Medienberichte / weitere Informationen:

 

 

Aufruf LTT-Mitarbeiter*innen vom 10.1.2020:

"Abschiebestopp jetzt! Kundgebung am Samstag, 11. Januar 2020 um 21.45 Uhr auf dem Holzmarkt.
Anfang der Woche hat die Abschiebepraxis des Baden-Württembergischen Innenministeriums radikal in das Leben einer unserer Mitarbeiterinnen am Landestheater Tübingen eingegriffen.
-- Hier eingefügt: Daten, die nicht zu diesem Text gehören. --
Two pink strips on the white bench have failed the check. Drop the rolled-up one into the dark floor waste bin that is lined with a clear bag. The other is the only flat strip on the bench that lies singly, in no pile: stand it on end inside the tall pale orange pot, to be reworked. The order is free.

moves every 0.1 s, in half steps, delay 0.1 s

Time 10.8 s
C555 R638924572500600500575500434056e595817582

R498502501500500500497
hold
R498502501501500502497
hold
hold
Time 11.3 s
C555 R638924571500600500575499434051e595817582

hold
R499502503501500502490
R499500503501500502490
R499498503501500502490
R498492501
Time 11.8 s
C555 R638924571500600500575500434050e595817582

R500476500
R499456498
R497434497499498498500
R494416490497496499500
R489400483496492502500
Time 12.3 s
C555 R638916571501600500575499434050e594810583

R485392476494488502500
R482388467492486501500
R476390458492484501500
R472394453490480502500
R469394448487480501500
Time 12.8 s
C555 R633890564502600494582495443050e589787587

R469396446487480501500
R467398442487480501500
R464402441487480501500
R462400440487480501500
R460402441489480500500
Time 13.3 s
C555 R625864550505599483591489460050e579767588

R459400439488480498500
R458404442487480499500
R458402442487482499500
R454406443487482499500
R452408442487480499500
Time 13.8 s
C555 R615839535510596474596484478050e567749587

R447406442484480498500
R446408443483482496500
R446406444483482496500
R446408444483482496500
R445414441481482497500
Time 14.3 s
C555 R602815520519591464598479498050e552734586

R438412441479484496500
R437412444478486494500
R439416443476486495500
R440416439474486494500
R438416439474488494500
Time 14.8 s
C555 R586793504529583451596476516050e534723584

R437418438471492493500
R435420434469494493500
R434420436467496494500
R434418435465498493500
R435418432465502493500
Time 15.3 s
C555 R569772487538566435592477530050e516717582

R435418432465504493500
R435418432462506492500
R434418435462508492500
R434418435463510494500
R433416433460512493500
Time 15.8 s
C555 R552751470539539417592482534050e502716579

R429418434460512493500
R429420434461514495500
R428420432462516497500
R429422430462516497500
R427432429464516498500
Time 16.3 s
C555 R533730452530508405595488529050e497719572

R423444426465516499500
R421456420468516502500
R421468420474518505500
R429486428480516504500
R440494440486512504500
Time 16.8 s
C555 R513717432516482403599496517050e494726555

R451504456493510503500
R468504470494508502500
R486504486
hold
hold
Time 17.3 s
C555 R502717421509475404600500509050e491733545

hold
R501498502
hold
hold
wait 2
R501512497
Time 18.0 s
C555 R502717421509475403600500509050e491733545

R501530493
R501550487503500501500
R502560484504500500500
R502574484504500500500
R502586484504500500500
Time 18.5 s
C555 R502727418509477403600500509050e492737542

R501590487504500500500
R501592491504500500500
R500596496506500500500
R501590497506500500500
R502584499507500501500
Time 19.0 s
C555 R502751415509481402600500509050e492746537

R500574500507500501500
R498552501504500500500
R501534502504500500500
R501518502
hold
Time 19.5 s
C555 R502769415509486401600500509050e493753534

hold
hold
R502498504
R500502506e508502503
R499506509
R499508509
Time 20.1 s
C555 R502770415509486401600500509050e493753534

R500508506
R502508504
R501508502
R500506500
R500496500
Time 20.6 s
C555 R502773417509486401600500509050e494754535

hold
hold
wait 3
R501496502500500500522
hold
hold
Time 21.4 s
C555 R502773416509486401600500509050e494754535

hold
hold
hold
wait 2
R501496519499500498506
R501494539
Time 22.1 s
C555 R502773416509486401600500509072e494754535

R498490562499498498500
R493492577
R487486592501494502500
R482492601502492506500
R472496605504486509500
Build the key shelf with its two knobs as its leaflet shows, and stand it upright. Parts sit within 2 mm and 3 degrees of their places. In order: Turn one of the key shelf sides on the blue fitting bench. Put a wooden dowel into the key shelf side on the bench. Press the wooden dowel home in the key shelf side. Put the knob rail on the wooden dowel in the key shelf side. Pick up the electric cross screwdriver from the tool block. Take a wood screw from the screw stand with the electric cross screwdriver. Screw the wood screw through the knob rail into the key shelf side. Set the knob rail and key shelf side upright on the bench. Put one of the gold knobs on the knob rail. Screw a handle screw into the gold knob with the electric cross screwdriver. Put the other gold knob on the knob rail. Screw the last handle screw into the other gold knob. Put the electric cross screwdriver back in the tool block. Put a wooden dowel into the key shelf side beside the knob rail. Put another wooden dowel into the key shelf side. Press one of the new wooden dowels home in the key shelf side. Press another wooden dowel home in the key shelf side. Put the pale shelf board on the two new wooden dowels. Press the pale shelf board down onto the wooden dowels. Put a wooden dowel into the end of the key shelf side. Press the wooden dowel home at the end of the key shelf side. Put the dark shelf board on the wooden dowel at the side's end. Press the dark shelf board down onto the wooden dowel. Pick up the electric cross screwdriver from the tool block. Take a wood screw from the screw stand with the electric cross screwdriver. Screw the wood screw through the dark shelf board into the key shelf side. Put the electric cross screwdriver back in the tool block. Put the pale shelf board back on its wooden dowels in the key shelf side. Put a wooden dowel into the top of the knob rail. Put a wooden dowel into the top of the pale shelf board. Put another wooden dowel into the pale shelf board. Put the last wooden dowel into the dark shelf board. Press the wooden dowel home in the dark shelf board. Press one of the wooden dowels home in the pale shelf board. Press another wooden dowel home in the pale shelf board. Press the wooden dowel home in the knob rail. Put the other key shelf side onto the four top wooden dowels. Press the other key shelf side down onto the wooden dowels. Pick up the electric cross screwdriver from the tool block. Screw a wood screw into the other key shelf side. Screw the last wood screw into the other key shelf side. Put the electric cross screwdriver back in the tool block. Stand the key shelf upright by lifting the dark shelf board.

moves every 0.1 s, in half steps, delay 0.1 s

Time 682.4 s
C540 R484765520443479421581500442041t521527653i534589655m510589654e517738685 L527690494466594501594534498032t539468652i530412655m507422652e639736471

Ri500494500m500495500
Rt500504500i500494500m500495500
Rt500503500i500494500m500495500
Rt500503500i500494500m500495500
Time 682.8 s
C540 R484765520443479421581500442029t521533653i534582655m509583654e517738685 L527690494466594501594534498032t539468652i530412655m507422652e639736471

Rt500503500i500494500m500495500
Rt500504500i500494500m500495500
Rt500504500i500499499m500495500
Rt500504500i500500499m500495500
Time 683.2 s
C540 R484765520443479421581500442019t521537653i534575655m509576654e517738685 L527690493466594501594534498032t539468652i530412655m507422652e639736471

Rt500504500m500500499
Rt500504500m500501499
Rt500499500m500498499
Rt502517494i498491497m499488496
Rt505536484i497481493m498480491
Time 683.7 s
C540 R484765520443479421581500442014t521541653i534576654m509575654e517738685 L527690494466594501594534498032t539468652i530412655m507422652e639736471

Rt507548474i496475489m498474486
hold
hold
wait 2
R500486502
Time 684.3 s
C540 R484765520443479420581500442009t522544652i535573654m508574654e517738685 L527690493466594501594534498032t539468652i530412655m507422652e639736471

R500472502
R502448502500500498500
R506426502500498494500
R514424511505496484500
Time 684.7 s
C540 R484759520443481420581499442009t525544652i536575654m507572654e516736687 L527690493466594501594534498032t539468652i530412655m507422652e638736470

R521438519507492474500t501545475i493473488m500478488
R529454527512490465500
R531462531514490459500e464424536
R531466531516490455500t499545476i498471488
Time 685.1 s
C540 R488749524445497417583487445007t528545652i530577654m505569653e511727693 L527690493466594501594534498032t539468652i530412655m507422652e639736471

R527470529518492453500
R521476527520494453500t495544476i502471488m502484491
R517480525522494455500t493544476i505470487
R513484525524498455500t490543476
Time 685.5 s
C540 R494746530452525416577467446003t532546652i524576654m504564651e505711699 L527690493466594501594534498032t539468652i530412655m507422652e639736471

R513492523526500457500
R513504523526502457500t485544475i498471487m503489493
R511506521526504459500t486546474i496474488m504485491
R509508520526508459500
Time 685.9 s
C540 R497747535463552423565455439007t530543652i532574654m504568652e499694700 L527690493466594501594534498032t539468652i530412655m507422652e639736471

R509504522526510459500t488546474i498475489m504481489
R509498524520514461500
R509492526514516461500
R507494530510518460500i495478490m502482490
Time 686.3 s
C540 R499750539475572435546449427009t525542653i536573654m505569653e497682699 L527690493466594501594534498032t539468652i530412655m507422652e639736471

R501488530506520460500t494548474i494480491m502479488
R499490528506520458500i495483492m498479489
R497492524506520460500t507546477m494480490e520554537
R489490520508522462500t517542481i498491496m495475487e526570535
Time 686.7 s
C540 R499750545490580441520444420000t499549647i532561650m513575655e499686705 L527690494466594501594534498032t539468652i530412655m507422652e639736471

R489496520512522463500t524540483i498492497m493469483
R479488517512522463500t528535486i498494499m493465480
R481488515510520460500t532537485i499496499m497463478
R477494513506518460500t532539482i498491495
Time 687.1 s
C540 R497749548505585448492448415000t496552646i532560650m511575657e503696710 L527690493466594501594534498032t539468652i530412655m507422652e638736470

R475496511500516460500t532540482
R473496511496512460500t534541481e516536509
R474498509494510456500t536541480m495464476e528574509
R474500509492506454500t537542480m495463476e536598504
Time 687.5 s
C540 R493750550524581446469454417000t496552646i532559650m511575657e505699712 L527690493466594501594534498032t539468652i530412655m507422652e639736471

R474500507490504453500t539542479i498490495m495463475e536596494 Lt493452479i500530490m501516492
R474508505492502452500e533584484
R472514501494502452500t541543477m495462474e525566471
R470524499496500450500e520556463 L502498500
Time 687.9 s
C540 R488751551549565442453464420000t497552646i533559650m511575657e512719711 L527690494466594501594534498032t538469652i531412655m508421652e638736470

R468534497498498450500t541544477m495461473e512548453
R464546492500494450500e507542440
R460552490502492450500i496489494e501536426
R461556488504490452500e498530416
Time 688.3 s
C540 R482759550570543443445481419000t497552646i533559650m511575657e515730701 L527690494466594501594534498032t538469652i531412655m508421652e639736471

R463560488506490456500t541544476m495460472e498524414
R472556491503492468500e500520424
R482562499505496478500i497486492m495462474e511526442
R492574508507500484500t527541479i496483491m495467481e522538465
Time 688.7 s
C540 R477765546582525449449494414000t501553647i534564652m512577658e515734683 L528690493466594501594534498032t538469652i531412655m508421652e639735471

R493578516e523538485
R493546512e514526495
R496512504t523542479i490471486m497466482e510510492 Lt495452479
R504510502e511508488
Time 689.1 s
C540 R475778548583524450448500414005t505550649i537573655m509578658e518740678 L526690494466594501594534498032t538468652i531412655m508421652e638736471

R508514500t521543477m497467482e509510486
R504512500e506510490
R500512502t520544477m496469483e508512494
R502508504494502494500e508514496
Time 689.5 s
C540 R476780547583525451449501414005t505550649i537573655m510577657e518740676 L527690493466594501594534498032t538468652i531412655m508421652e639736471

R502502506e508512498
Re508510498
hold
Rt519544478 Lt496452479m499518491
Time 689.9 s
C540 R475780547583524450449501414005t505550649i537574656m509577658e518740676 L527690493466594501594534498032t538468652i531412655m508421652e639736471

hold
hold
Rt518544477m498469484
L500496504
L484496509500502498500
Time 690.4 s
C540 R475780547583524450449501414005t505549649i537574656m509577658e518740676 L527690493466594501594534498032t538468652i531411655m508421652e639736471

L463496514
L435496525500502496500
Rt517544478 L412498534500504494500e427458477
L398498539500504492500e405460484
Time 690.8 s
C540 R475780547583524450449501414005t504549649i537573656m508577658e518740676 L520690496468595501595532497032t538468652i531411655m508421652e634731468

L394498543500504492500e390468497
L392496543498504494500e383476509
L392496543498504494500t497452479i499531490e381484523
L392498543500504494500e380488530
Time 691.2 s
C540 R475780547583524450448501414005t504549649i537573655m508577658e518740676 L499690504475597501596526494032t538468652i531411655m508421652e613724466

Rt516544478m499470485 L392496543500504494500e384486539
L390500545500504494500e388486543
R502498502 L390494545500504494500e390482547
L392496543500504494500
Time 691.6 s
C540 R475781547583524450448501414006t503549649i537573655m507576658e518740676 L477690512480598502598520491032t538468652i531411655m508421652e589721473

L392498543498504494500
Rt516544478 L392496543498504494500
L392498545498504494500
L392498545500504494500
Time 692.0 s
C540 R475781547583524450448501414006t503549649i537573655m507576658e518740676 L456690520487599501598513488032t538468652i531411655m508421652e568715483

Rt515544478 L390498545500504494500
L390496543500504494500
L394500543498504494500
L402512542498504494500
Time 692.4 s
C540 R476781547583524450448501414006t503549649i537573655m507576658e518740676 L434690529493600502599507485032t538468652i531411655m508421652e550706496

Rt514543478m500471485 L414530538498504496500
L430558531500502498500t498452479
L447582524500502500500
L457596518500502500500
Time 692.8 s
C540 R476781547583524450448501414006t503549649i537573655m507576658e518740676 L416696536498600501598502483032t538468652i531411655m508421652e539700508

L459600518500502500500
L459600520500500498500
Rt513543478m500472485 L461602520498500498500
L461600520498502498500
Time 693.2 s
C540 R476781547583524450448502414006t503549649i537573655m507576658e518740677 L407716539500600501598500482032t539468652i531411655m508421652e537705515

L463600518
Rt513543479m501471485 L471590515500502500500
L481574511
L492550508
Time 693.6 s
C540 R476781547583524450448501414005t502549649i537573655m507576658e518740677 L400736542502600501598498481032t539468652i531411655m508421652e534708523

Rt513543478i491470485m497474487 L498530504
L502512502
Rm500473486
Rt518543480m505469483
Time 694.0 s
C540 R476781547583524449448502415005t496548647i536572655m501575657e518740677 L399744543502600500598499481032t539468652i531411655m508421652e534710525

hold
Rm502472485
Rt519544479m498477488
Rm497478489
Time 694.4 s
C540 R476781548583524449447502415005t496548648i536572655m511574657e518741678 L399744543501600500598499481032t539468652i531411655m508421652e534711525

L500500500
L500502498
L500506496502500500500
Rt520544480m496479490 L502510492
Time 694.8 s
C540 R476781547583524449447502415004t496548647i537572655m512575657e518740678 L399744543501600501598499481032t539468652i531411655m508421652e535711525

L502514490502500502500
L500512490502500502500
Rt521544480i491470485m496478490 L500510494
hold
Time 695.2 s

In der Nacht auf den 07. Januar wurde ihr Ehemann ohne Vorwarnung von der Polizei aus seiner Wohnung geholt und zum Frankfurter Flughafen gebracht und um 5 Uhr früh gegen seinen Willen ausgeflogen.
Der nächtliche und offensichtlich präzise durchgetaktete Vorgang ließ keinerlei Möglichkeit, Rechtsbeistand in Anspruch zu nehmen. Weder seine Ehe mit einer deutschen Staatsbürgerin noch ein laufendes juristisches Verfahren schützten den Mann vor der Abschiebung.

Wir werden dieses staatliche Vorgehen niemals als Teil unseres gesellschaftlichen Normalzustands akzeptieren. Jedes einzelne Mal, wenn ein Mensch durch behördliche Anordnung und polizeilichen Zwang in Form einer Abschiebung aus seinem Leben gerissen wird, stellt einen Zivilisationsbruch dar.

Deswegen laden wir im Anschluss an die Theatervorstellungen am Samstag, 11. Januar 2020  um 21:45 Uhr zu einer abendlichen Kundgebung auf dem Holzmarkt ein."